Every evening, after her shift at the grocery store and mine at my mother’s car wash, Haiyang asked me to teach her to swim. Don’t worry, I said, you’re the sea, and it’s impossible for the sea to drown. There’s nothing big enough for you. Haiyang flicked me again, this time on my temple: I mean it. So I told her that the first step to learning how to float is learning how to hold your breath, how to guard your lungs like luggage. We practiced together: she inhaled, her cheeks bloating, and I pinched her nose and mouth shut with my fingers, counting first to ten, then twenty. By the end of this summer, she told me, I want to get to a million. Haiyang was not native to numbers. Anything finite was foreign to her. When I told her it was impossible for anyone to get to a million, that it was a number she could not imagine, she said, let’s make a bet. I can think of a million things before you can. We both shut our eyes, sitting on the floor, ants rivering through our kitchen, wending around our knees, sieging the rind of a sugared lime I’d dropped the night before. It was true I couldn’t imagine a million of anything.
Don’t worry, I said, you’re the sea, and it’s impossible for the sea to drown. There’s nothing big enough for you.
We couldn’t find a body of water. Our bathtub grew a waist of mold, and we took showers wearing plastic bags around our feet. There used to be a swimming pool in the courtyard of our apartment complex, but it was drained of water, its concave belly like a mirror, and one year a girl jumped into it from her third-floor balcony and broke her neck. After that, the landlord lent it to cement, and now the pool is a birthmark made of blacktop.
Haiyang said she’s been practicing holding her breath everywhere, even at the grocery store: I hold my breath every time someone picks up a fruit, she said, and I don’t release it until they put it back down. I joked that this was Chinese people we were talking about. The fruit would be examined like a newborn, weighed in the palm and graded, its pulp evaluated, its skin pinned open like a map. She would be dead by the time she resumed breathing.
Haiyang held her breath when she took the bus, too, and said she wanted to be able to hold it the whole ride home. That’s 30 minutes, I said. I told her there was no one alive who could hold their breath on a leash that long. What about that man on TV who lived in a glass box for a year? I said those men were magicians. And white. Those are all illusions, I said, they’re not really living inside of glass boxes. It’s a trick. In Vegas, I explained to her, there were men who cubbied their heads inside of tigers’ mouths: the beasts were all trained and the danger disappeared. But tigers aren’t from here, Haiyang said, turning to me in bed. Neither are you, I said, laughing, and kissed the middle part of her hair, watching the strands rise like static.

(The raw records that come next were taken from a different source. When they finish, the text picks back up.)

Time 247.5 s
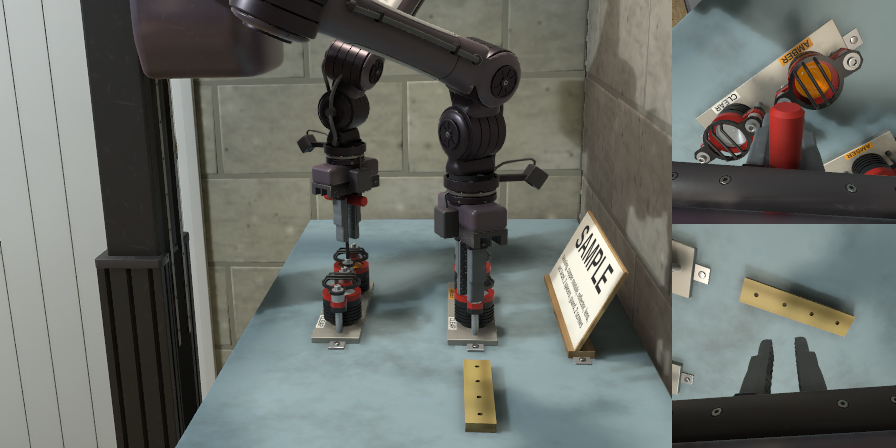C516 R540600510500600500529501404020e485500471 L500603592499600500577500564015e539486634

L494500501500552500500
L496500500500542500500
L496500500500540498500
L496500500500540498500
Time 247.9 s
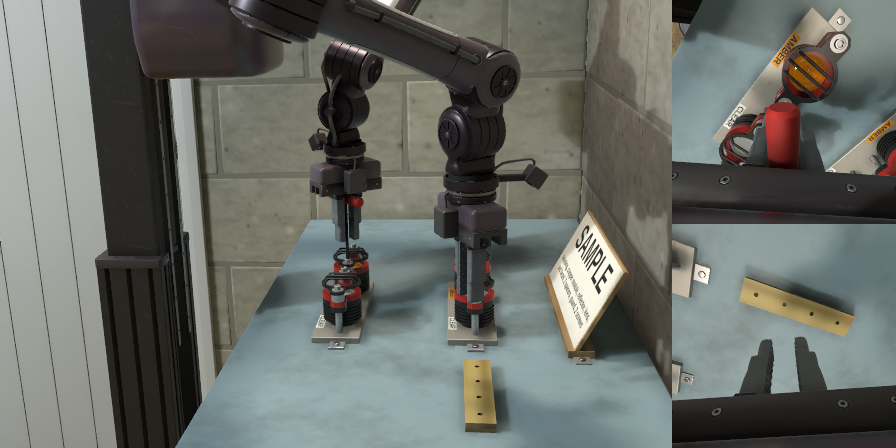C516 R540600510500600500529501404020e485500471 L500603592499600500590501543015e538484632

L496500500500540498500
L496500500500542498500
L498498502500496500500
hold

That night, Haiyang told me she wanted to go to Vegas and visit every European country condensed onto a single street. Why not the real Europe, I said, let’s save up. Let’s go somewhere, somewhere real. But Haiyang said that fakery was more familiar. Once, when she was seven, her mother took her to a fake Eiffel Tower in a neighboring city. There was a 1/100th scale Leaning Tower of Pisa, too. They took photos of each other, and sometimes she showed them to me for a second only. Haiyang pretending to use the Eiffel Tower as a toothpick. Haiyang pretending to shit out the sun. Haiyang eating a miniature baguette wrapped in newspaper. I know you’ll make fun of these, she said, flipping them over on our coffee table that was made of taped-together produce boxes. But I told her they were beautiful: Haiyang hip-height, a purple fanny-pack clipped around her waist, her face round as a kneecap. Her mother looked the same as Haiyang did now, hands that defaulted to fists, a prominent throat like a boy’s, arms too loose in photographs.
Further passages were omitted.